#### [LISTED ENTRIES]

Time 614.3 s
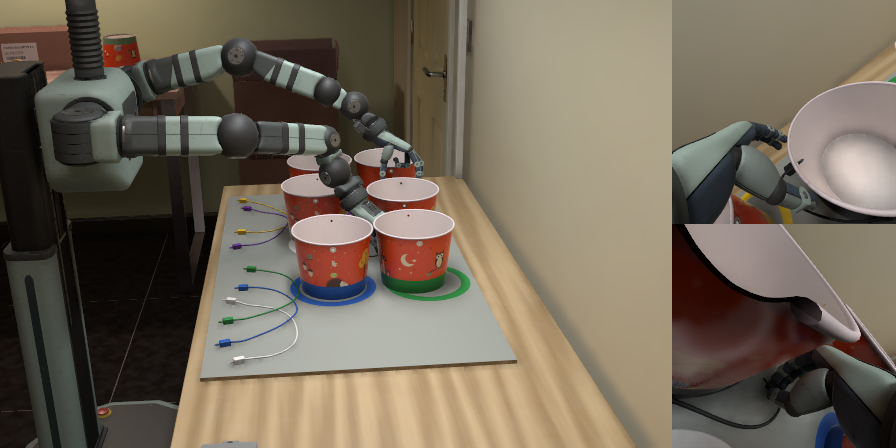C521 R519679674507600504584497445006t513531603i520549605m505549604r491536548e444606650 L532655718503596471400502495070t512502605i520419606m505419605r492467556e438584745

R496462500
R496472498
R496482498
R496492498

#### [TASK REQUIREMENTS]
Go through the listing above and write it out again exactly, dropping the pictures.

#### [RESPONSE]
Time 614.3 s
C521 R519679674507600504584497445006t513531603i520549605m505549604r491536548e444606650 L532655718503596471400502495070t512502605i520419606m505419605r492467556e438584745

R496462500
R496472498
R496482498
R496492498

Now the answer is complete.